„Der Clan der Sizilianer“ von Henri Verneuil ist ein spannender Gangsterthriller, der auf einer Romanvorlage von Auguste Le Breton beruht. Er ist ein Katz-und-Maus-Spiel zwischen dem sizilianischen Manalese-Clan und dem Gangster Roger Sartet (Alain Delon) auf der einen und der Polizei unter Leitung von Inspector Le Goff (Lino Ventura) auf der anderen Seite. Der Thriller kann mit einer dichten Atmosphäre, vielen Suspense-Situationen und Wendungen überzeugen. Das 60er-Jahre-Flair mit seinen Bars, Hotels und Geschäften ist eine attraktive Zeitreise, untermalt von Enno Morricones origineller Filmmusik.
Die Geschichte
Der in Paris ansässige Manalese-Clan, angeführt von Patriarch Vittorio (Jean Gabin), plant einen Juwelenraub in Rom. Zur Durchführung wird der einsitzende Gangster Roger Sartet in einer spektakulären Aktion aus einem Gefangenentransporter befreit. Ihm auf den Fersen ist der knurrige Inspector Le Goff.
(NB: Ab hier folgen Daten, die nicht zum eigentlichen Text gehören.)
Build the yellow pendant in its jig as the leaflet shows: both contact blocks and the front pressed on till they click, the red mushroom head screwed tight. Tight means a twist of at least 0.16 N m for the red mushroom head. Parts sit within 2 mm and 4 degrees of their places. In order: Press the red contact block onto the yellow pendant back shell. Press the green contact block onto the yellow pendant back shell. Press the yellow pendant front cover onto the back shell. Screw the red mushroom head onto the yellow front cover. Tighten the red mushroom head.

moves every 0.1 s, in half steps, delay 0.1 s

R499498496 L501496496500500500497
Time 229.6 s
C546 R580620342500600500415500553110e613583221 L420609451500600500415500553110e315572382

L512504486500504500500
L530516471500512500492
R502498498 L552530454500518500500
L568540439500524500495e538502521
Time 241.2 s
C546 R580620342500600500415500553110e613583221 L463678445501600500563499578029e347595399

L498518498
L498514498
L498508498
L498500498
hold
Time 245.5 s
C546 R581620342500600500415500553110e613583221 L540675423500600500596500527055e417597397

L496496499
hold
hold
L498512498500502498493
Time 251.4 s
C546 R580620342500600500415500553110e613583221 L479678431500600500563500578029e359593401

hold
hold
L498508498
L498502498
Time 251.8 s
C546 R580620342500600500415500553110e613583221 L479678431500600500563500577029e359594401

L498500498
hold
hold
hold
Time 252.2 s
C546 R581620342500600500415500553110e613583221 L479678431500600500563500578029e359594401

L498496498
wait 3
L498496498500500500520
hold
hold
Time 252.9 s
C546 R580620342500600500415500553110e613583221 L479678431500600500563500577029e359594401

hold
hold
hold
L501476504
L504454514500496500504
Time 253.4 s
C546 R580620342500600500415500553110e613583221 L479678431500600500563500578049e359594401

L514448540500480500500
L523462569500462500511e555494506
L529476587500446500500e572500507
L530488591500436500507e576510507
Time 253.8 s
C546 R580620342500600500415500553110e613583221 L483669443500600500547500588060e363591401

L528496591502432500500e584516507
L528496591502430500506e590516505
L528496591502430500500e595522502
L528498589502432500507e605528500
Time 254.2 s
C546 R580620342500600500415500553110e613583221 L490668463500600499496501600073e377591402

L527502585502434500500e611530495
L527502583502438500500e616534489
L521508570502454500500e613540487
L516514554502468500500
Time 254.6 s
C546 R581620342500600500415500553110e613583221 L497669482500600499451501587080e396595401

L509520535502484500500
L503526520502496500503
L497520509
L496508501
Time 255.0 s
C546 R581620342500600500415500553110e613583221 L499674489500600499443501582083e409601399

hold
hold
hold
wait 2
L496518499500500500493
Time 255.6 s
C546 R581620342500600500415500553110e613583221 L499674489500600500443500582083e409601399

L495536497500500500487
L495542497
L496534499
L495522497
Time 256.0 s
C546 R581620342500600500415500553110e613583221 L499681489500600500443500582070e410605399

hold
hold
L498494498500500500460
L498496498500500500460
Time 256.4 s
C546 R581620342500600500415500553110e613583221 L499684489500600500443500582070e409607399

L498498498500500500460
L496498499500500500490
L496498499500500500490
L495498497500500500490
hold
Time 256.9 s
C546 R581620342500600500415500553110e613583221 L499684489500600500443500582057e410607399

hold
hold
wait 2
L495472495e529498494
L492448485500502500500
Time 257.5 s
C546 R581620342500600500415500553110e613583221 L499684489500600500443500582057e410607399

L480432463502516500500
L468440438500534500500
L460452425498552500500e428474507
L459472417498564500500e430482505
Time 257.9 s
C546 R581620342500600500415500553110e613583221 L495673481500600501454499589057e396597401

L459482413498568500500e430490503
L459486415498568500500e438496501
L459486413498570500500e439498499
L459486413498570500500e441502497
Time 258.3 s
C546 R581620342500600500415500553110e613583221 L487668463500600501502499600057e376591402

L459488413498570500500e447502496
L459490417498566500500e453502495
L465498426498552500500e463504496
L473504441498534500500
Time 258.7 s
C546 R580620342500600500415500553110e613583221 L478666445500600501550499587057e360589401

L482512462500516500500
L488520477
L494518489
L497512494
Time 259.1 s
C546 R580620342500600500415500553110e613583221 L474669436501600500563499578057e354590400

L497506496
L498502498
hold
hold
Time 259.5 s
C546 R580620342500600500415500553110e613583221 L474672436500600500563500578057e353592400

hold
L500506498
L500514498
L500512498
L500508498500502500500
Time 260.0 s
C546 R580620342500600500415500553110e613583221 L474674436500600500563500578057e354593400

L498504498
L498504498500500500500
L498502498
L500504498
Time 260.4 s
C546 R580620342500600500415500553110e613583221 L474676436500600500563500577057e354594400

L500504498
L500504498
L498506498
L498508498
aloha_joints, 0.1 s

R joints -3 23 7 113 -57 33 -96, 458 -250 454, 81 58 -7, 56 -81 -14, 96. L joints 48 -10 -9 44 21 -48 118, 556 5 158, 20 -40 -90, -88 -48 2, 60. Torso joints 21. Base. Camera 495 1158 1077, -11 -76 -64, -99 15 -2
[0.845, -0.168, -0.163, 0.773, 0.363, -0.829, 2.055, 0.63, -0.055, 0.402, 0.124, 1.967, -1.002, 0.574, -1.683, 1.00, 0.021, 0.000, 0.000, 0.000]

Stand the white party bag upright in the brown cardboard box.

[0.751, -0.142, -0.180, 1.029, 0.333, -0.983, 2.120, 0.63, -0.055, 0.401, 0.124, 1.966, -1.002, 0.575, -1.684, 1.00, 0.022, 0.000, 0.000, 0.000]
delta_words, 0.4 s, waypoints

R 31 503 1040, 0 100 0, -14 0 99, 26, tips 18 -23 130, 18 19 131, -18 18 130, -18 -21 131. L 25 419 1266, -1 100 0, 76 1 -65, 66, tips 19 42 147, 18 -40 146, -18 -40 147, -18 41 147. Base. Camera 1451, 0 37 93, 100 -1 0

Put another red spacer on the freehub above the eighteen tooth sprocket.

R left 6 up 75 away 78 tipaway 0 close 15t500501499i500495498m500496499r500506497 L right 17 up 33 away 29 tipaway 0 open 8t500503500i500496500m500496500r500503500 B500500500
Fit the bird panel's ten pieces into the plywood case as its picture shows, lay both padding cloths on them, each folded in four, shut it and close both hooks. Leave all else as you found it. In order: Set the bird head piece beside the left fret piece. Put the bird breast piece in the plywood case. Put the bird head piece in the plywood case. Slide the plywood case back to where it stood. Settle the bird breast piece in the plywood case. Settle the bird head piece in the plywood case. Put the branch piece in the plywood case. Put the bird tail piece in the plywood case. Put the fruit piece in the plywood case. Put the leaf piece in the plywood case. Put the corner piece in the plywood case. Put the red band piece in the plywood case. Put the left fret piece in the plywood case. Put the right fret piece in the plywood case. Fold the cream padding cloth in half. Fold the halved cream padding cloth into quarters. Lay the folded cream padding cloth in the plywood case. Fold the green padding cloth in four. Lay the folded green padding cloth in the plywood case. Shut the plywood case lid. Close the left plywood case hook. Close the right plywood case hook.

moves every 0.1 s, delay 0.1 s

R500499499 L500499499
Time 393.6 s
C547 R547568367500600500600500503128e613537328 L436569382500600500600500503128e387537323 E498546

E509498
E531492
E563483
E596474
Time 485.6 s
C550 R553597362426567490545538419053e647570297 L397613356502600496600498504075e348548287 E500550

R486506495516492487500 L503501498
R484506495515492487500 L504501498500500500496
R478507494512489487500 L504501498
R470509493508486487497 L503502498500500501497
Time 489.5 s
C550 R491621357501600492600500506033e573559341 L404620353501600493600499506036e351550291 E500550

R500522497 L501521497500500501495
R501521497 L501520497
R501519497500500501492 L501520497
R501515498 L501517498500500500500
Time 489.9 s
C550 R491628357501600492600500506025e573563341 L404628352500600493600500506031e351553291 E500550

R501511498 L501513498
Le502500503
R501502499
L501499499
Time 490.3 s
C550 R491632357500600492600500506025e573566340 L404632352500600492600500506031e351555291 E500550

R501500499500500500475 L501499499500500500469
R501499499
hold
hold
Da die Sicherheitsvorkehrungen der Juwelenausstellung unüberwindbar scheinen, plant Vittorio zusammen mit seinem New Yorker Kumpan Tony Nicosia, die Juwelen beim Weitertransport zur nächsten Ausstellung zu stehlen. Tatsächlich klappt der waghalsige Plan einer Flugzeugentführung und Le Goff hat ein weiteres Mal das Nachsehen. Doch dann erfährt er durch ein abgehörtes Telefonat von Rogers Rückkehr nach Paris. Am Flughafen kann er zumindest Manaleses Söhne festnehmen, während Roger ein weiteres Mal entkommt. Der wird allerdings bei einer Geldübergabe von Vittorio erschossen. Am Ende wird auch der alte Patriarch von Le Goff verhaftet.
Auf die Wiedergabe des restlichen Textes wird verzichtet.